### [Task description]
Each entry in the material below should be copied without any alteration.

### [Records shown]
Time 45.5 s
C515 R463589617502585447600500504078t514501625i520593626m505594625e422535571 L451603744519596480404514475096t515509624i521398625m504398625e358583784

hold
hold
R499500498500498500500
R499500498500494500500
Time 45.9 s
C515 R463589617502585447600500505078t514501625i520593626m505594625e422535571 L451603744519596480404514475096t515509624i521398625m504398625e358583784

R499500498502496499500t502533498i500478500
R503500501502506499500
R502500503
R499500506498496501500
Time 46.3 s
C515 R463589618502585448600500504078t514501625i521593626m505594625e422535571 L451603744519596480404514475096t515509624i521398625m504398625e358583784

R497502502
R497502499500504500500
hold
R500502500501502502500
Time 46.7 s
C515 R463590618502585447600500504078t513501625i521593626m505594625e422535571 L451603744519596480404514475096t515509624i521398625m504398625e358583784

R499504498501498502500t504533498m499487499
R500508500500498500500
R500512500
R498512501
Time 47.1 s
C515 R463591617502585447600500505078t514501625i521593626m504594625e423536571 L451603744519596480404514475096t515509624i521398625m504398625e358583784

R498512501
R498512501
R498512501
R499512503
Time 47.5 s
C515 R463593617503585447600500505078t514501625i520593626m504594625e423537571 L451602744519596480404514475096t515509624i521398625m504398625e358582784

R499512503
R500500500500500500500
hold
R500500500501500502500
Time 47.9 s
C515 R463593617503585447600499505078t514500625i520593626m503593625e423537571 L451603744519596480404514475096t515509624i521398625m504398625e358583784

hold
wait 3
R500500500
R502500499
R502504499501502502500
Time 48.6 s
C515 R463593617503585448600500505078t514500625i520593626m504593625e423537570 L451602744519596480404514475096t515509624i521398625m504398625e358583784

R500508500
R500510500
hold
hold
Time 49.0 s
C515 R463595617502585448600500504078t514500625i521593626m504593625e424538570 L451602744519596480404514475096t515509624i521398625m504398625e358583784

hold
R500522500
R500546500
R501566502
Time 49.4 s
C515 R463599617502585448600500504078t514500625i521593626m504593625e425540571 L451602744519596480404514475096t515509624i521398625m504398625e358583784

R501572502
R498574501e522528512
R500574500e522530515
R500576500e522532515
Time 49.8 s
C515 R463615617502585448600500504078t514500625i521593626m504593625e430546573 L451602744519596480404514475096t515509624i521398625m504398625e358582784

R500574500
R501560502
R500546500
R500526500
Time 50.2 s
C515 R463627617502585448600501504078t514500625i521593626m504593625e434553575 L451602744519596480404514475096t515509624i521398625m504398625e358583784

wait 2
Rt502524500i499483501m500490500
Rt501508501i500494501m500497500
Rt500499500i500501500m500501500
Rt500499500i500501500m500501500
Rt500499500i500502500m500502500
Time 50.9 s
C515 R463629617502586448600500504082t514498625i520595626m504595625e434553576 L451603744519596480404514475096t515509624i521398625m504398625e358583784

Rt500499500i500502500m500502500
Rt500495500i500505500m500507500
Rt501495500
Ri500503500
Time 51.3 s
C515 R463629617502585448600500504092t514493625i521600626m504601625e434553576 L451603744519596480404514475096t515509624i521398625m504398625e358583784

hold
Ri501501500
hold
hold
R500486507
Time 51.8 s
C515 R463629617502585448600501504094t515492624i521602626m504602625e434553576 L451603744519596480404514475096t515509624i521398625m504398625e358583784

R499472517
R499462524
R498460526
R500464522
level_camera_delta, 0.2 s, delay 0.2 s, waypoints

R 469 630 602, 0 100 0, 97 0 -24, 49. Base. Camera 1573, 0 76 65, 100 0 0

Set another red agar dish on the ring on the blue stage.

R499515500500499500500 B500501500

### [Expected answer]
Time 45.5 s
C515 R463589617502585447600500504078t514501625i520593626m505594625e422535571 L451603744519596480404514475096t515509624i521398625m504398625e358583784

hold
hold
R499500498500498500500
R499500498500494500500
Time 45.9 s
C515 R463589617502585447600500505078t514501625i520593626m505594625e422535571 L451603744519596480404514475096t515509624i521398625m504398625e358583784

R499500498502496499500t502533498i500478500
R503500501502506499500
R502500503
R499500506498496501500
Time 46.3 s
C515 R463589618502585448600500504078t514501625i521593626m505594625e422535571 L451603744519596480404514475096t515509624i521398625m504398625e358583784

R497502502
R497502499500504500500
hold
R500502500501502502500
Time 46.7 s
C515 R463590618502585447600500504078t513501625i521593626m505594625e422535571 L451603744519596480404514475096t515509624i521398625m504398625e358583784

R499504498501498502500t504533498m499487499
R500508500500498500500
R500512500
R498512501
Time 47.1 s
C515 R463591617502585447600500505078t514501625i521593626m504594625e423536571 L451603744519596480404514475096t515509624i521398625m504398625e358583784

R498512501
R498512501
R498512501
R499512503
Time 47.5 s
C515 R463593617503585447600500505078t514501625i520593626m504594625e423537571 L451602744519596480404514475096t515509624i521398625m504398625e358582784

R499512503
R500500500500500500500
hold
R500500500501500502500
Time 47.9 s
C515 R463593617503585447600499505078t514500625i520593626m503593625e423537571 L451603744519596480404514475096t515509624i521398625m504398625e358583784

hold
wait 3
R500500500
R502500499
R502504499501502502500
Time 48.6 s
C515 R463593617503585448600500505078t514500625i520593626m504593625e423537570 L451602744519596480404514475096t515509624i521398625m504398625e358583784

R500508500
R500510500
hold
hold
Time 49.0 s
C515 R463595617502585448600500504078t514500625i521593626m504593625e424538570 L451602744519596480404514475096t515509624i521398625m504398625e358583784

hold
R500522500
R500546500
R501566502
Time 49.4 s
C515 R463599617502585448600500504078t514500625i521593626m504593625e425540571 L451602744519596480404514475096t515509624i521398625m504398625e358583784

R501572502
R498574501e522528512
R500574500e522530515
R500576500e522532515
Time 49.8 s
C515 R463615617502585448600500504078t514500625i521593626m504593625e430546573 L451602744519596480404514475096t515509624i521398625m504398625e358582784

R500574500
R501560502
R500546500
R500526500
Time 50.2 s
C515 R463627617502585448600501504078t514500625i521593626m504593625e434553575 L451602744519596480404514475096t515509624i521398625m504398625e358583784

wait 2
Rt502524500i499483501m500490500
Rt501508501i500494501m500497500
Rt500499500i500501500m500501500
Rt500499500i500501500m500501500
Rt500499500i500502500m500502500
Time 50.9 s
C515 R463629617502586448600500504082t514498625i520595626m504595625e434553576 L451603744519596480404514475096t515509624i521398625m504398625e358583784

Rt500499500i500502500m500502500
Rt500495500i500505500m500507500
Rt501495500
Ri500503500
Time 51.3 s
C515 R463629617502585448600500504092t514493625i521600626m504601625e434553576 L451603744519596480404514475096t515509624i521398625m504398625e358583784

hold
Ri501501500
hold
hold
R500486507
Time 51.8 s
C515 R463629617502585448600501504094t515492624i521602626m504602625e434553576 L451603744519596480404514475096t515509624i521398625m504398625e358583784

R499472517
R499462524
R498460526
R500464522
level_camera_delta, 0.2 s, delay 0.2 s, waypoints

R 469 630 602, 0 100 0, 97 0 -24, 49. Base. Camera 1573, 0 76 65, 100 0 0

Set another red agar dish on the ring on the blue stage.

R499515500500499500500 B500501500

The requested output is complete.